- Founder: Anerood Jugnauth (as Alliance) Navin Ramgoolam (as Alliance de l'Avenir)
- Founded: 1983 (as Alliance) 2010 (as Alliance de l'Avenir)
- Dissolved: 1990 (as Alliance) 2011 (as Alliance de l'Avenir)
- Ideology: Social democracy Progressivism
- Political position: Centre-left
- Coalition members: Labour Party Militant Socialist Movement Parti Mauricien Social Démocrate
- Colours: Blue White Red
- Slogan: Lavenir ensam (English: "Future Together")

Website
- bleublancrouge.mu (archived)

= Alliance de l'Avenir =

Political coalition in Mauritius

The Alliance de l'Avenir (French: Alliance of the Future), also referred to as the Blue-White-Red alliance, was a political alliance in Mauritius which was formed in 2010 for the next parliamentary elections which were held on 5 May 2010. It is an alliance of the Labour Party, Mouvement Socialiste Militant and Parti Mauricien Social Démocrate. It was formed by the prime minister Dr. Navin Ramgoolam and is led by three other people, namely Rashid Beebeejaun, Xavier-Luc Duval and Pravind Jugnauth.

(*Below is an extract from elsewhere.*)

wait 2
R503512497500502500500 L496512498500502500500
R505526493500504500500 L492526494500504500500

The party alliance won the general elections held on 5 May 2010 and is the majority alliance and forms the government of Mauritius, where the largest party is the Labour Party, with 27 MPs in all and headed by Prime Minister Navin Ramgoolam and is followed by the Militant Socialist Movement with 14 MPs and is headed by Pravind Jugnauth who became Vice Prime Minister following the alliance.

The Mauritian Social Democrat Party has 4 MPs and the leader Xavier-Luc Duval is also Vice Prime Minister. The party has been kept for ethnic representation as alone the labour and MSM have absolute majority by 41 seats on 69. The Labour Party is an aristocratic movement headed by mostly Hindus and the MSM is a Vaish-dominant party which competes for the Hindu vote. Having two parties with Hindu majority was not perceived as representing the whole population and ethnic minorities. The Social Democrats, which is a Christian majority party, has therefore paved its way to form part of the government.

==Participating parties==

| Party |  |  | 1983 | 1987 | 2010 |
| Alliance | Alliance | Alliance de l'Avenir |
|  | PTr | Labour Party | Yes | Yes | Yes |
|  | MSM | Militant Socialist Movement | Yes | Yes | Yes |
|  | PMSD | Parti Mauricien Social Démocrate | Yes | Yes | Yes |

==History==
===First alliance===
The First alliance between the Labour Party, MSM and PMSD was made in 1983 by then Prime Minister Anerood Jugnauth. The main party in parliament was the MMM and it had defected the Labour Party with the 1982 elections with no labour candidate was elected to parliament.

After having conflicts with Paul Berenger, Jugnauth resigned as Prime Minister but however dissolved the National Assembly on the same just hours before announcing his resignation. He formed the new party, namely MSM with the help of the Socialist Mauritian Party of Harish Boodhoo and some other members of the MMM who approved of his policies.

Seewoosagur Ramgoolam, leader of the Labour Party had reached his 83rd birthday and could not stand as prime minister candidate for Labour. Instead they contracted an alliance with the MSM of Jugnauth obtaining 35 ticket allocation and the Labour 15 tickets. They made an electoral pact with the PMSD and agreed to not put any Labour-MSM candidate for the resting of 60 seats. PMSD eventually got the 12 resting tickets.

The results was of MSM having 29 MPs, the Labour having 9 MPs and the PSMD left with 3 MPs. They formed the government with 45 MPs in all with Sir Anerood Jugnauth as Prime Minister, Sir Seewoosagur Ramgoolam as Governor General, Gaetan Duval as Deputy Prime Minister and new leader of the Labour, Sir Satcam Boolell became Minister of Foreign Affairs.